Using resources effectively

Overview

Teaching: 10 min
Exercises: 20 min
Questions
  • How can I review past jobs?

  • How can I use this knowledge to create a more accurate submission script?

Objectives
  • Look up job statistics.

  • Make more accurate resource requests in job scripts based on data describing past performance.

We’ve touched on all the skills you need to interact with an HPC cluster: logging in over SSH, loading software modules, submitting parallel jobs, and finding the output. Let’s learn about estimating resource usage and why it might matter.

Estimating Required Resources Using the Scheduler

Although we covered requesting resources from the scheduler earlier, how do we know what type of resources the software will need in the first place, and its demand for each? In general, unless the software documentation or user testimonials provide some idea, we won’t know how much memory or compute time a program will need.

Read the Documentation

Most HPC facilities maintain documentation as a wiki, a website, or a document sent along when you register for an account.
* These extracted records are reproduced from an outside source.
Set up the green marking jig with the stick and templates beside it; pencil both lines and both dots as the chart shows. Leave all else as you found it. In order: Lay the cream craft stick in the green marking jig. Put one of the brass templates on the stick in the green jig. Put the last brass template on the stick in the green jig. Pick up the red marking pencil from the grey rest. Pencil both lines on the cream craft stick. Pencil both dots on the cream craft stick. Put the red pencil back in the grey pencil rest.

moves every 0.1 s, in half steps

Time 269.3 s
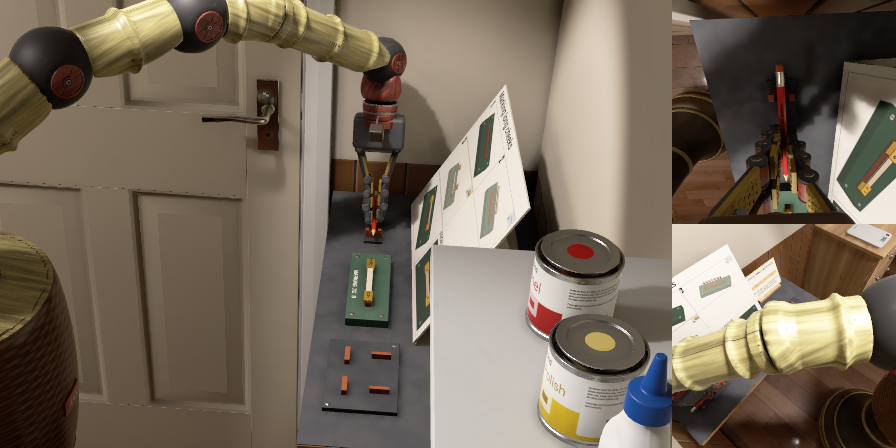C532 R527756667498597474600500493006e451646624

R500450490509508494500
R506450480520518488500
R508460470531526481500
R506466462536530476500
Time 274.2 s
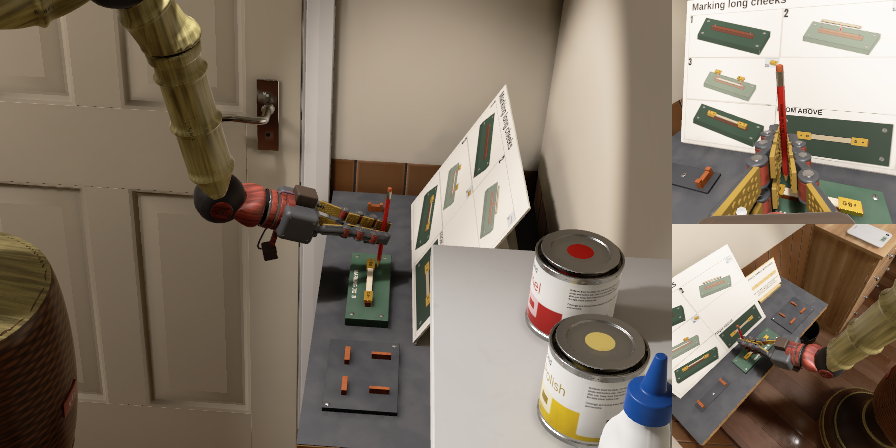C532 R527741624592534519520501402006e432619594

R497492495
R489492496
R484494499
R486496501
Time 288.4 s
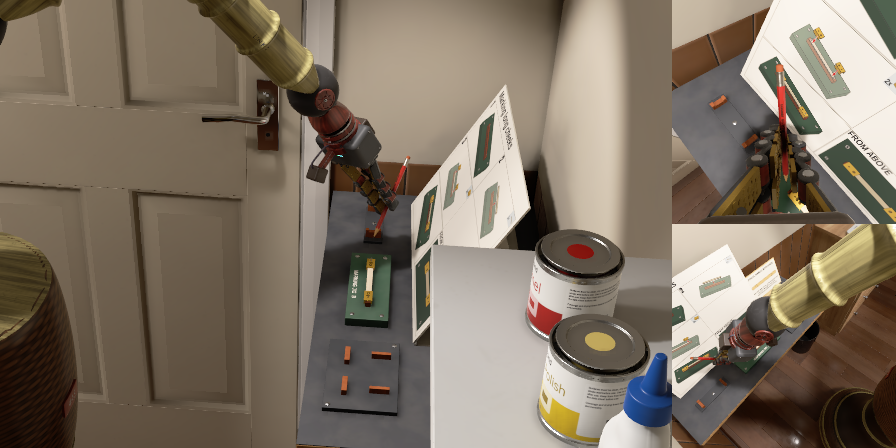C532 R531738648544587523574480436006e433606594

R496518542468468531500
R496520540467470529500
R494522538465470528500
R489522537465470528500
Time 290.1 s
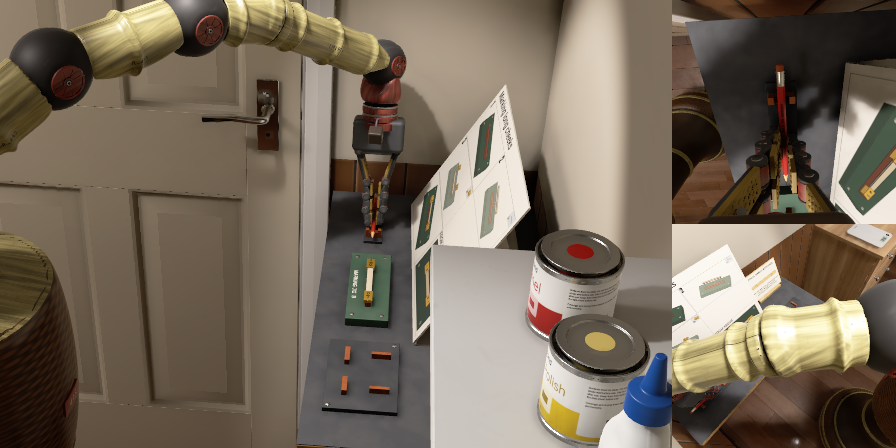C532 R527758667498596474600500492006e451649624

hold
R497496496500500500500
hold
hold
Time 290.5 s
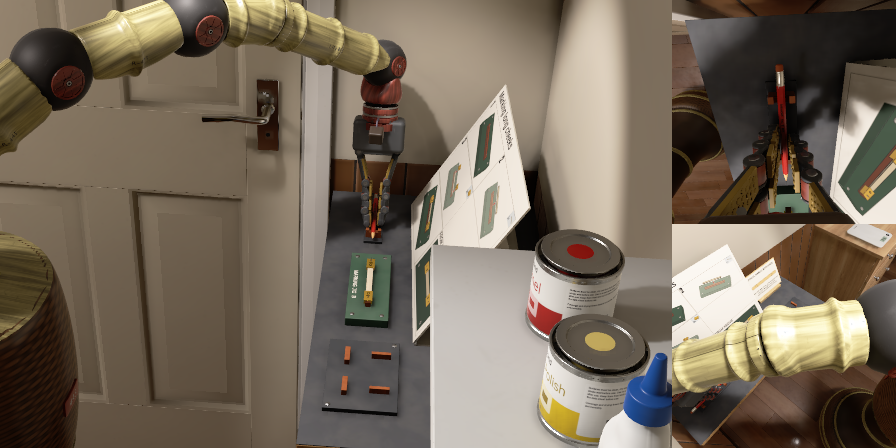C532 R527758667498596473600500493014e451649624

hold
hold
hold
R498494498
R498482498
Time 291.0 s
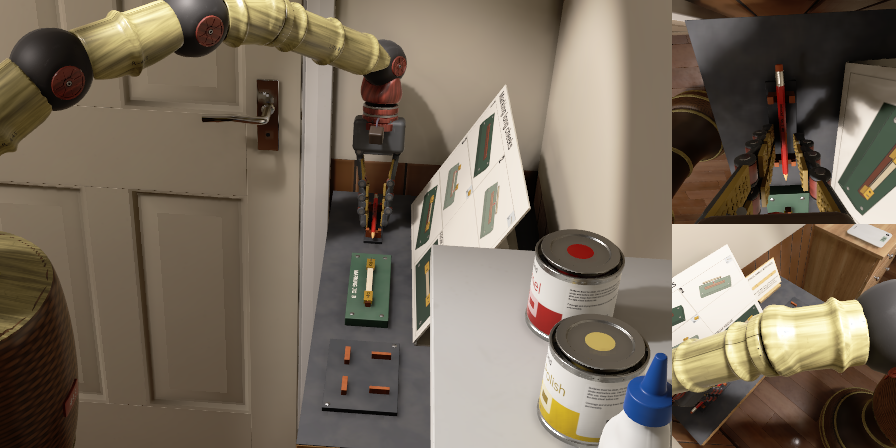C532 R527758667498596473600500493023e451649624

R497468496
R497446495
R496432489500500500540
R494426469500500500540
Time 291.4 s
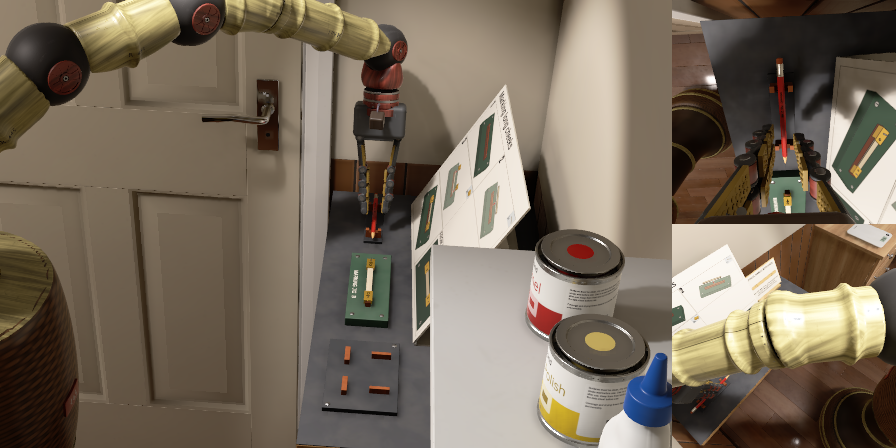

Take a look at these resources, and search for the software you plan to use: somebody might have written up guidance for getting the most out of it.

Why estimate resources accurately when you can just ask for the maximum CPUs/GPUs/RAM/time?

Will my code run faster if I use more than 1 CPU/GPU?

Only if your code can use > 1 CPU/GPU. Please read your code’s documentation! Look for the software’s flags/options for CPUs/threads/cores and match these to sbatch parameters (-c or -n)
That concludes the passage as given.